The main condition when choosing materials for the insulation of power lines is that they should not conduct current. Typically, the following materials are used in the device of cable power lines:

• rubber of synthetic or natural origin (it has good flexibility, so lines made of such material are easy to lay even in hard-to-reach places);
• polyethylene (sufficiently resistant to chemical or other aggressive environments);
• PVC (the main advantage of such insulation is availability, although the material is inferior to others in terms of durability and various protective properties);
• fluoroplastic (highly resistant to various influences);
• paper-based materials (poorly resistant to chemical and natural influences, even in the presence of impregnation with a protective composition).

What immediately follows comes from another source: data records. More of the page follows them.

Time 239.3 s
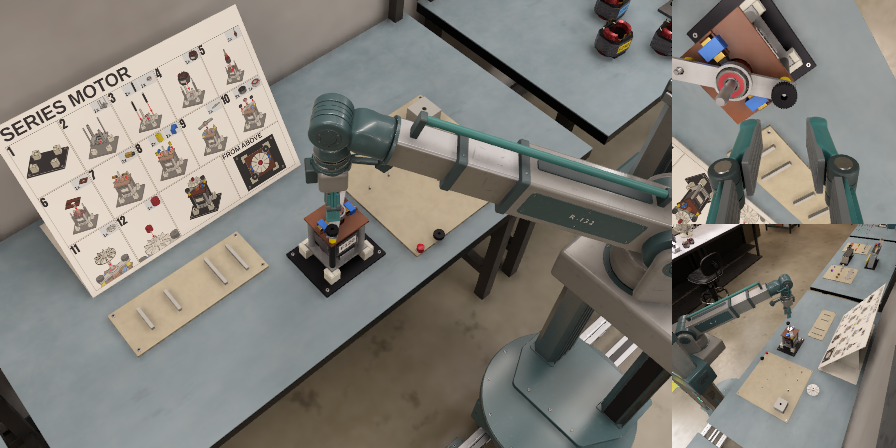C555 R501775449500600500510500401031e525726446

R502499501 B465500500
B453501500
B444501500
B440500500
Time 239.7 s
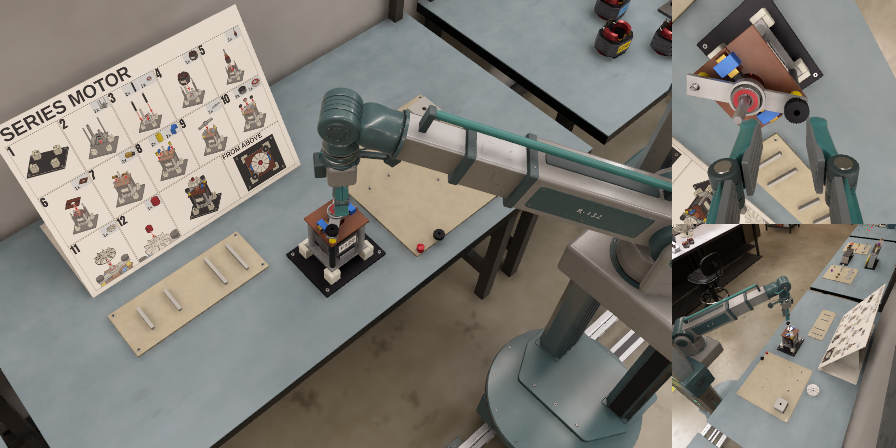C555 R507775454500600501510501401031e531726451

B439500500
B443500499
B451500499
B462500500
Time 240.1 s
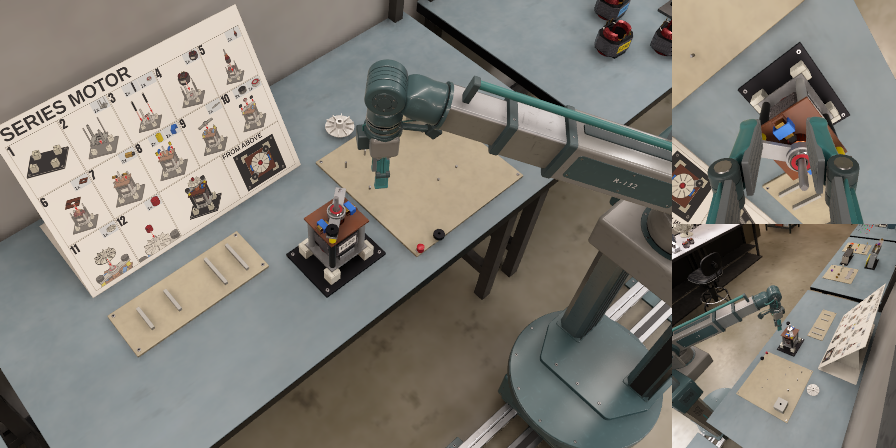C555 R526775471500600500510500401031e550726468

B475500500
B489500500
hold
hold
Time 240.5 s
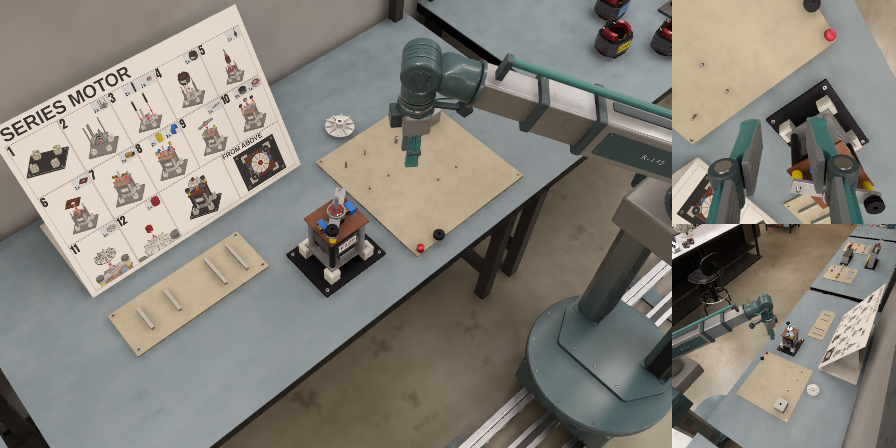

In addition to traditional solid materials, liquid insulators, as well as special gases, can be used for such lines.

Classification by purpose

Another characteristic according to which the classification of power lines takes place, taking into account voltage, is their purpose. Overhead lines are usually divided into: ultra-long, trunk, distribution. They differ depending on the power, type of recipient and sender of energy. These can be large stations or consumers - factories, settlements.

ultra-long

The main purpose of these lines is the connection between different energy systems. The voltage in these overhead lines starts from 500 kV.

Trunk

This power transmission line format assumes a voltage in the network of 220 and 330 kV. Trunk lines ensure the transmission of energy from power plants to distribution points. They can also be used to connect various power plants.

Distribution

The type of distribution lines includes networks under voltage of 35, 110 and 150 kV. With their help, there is a movement of electrical energy from distribution networks to settlements, as well as large enterprises. Lines with a voltage of less than 20 kV are used to ensure the supply of energy to end consumers, including for connecting electricity to the site.

Construction and repair of power lines

Laying networks of high-voltage cable power lines and overhead lines is a necessary way to provide energy to any objects. With their help, electricity is transmitted over any distance.

The construction of networks for any purpose is a complex process that includes several stages:

• Survey of the area.
• Line design, budgeting, technical documentation.
• Preparation of the territory, selection and purchase of materials.
• Assembly of supporting elements or preparation for cable installation.
• Installation or laying of wires, suspension devices, strengthening of power lines.
• Improvement of the territory and preparation of the line for launch.
• Commissioning, official registration of documentation.

To provide effective work the line requires its competent maintenance, timely repair and, if necessary, reconstruction. All such activities must be carried out in accordance with the PUE (rules for technical installations).

Repair electrical lines divided into current and capital. During the first, the state of the system is monitored, work is carried out to replace various elements. Overhaul involves more serious work, which may include the replacement of supports, the hauling of lines, the replacement of entire sections. All types of work are determined depending on the state of the power transmission line.